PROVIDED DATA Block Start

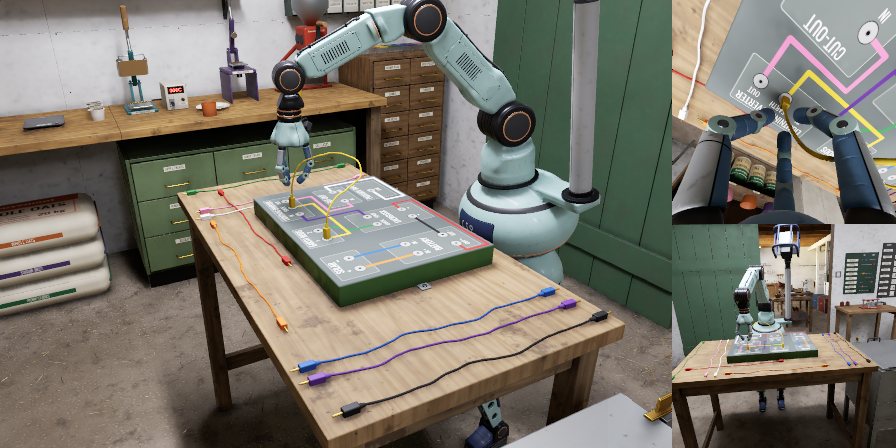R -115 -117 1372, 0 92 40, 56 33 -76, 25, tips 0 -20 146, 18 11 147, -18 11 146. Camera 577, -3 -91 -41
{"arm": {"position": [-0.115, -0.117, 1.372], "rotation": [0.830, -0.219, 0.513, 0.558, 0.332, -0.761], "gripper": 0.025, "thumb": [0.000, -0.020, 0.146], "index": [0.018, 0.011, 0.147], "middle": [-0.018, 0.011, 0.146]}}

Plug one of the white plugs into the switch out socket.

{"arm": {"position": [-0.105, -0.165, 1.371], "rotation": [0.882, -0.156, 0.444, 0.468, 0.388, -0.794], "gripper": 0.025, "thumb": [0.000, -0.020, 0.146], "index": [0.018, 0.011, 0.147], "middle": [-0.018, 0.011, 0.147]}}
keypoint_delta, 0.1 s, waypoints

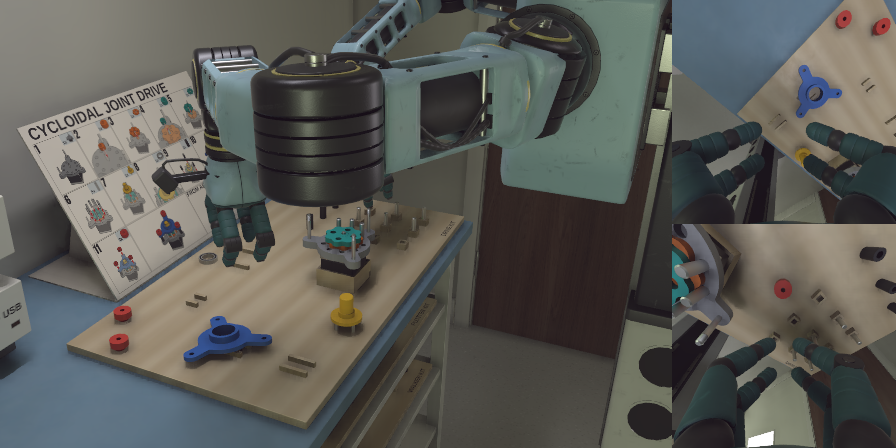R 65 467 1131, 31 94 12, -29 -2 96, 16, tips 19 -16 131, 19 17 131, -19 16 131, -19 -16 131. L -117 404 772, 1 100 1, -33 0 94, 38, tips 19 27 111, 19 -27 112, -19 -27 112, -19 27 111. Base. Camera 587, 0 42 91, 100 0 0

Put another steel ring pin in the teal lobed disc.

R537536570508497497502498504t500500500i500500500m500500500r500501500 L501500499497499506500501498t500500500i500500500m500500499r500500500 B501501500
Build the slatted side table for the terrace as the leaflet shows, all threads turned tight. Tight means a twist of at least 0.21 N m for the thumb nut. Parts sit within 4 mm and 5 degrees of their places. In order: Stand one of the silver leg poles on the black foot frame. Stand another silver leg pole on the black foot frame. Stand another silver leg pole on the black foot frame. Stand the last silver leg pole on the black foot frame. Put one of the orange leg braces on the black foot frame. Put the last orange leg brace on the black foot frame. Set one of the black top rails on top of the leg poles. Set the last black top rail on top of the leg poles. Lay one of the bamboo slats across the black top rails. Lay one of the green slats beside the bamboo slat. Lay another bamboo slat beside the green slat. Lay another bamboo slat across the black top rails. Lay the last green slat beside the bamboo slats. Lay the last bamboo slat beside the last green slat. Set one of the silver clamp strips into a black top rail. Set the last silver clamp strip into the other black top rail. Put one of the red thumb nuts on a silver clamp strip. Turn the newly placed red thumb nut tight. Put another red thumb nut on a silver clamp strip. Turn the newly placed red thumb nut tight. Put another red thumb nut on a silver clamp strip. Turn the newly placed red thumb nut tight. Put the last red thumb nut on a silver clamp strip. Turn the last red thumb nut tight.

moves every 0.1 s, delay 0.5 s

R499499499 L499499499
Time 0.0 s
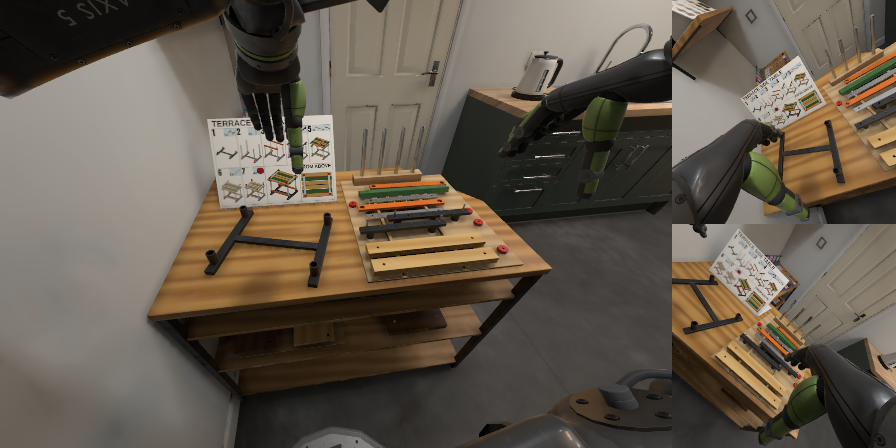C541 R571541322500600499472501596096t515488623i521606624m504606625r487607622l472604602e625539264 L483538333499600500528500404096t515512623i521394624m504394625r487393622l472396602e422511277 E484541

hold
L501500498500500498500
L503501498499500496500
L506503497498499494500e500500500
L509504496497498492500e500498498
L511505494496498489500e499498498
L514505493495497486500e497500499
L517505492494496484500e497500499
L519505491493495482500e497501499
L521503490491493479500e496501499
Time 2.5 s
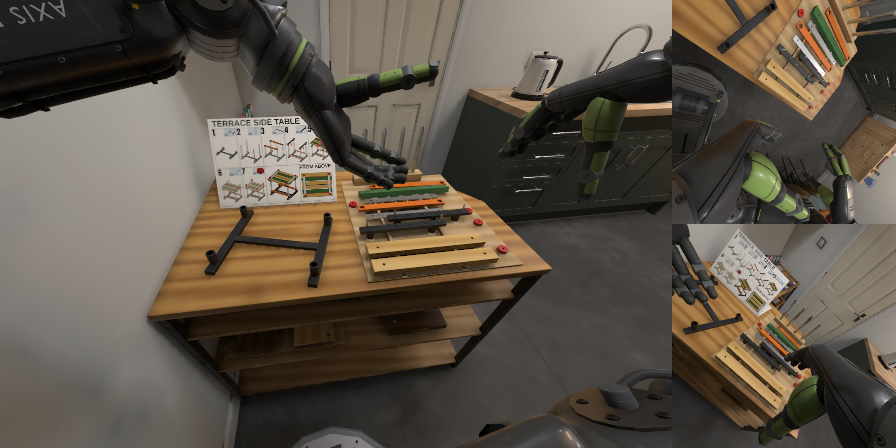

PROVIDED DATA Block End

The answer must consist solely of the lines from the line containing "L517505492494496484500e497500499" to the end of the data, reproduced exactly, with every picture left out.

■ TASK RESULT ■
L517505492494496484500e497500499
L519505491493495482500e497501499
L521503490491493479500e496501499
Time 2.5 s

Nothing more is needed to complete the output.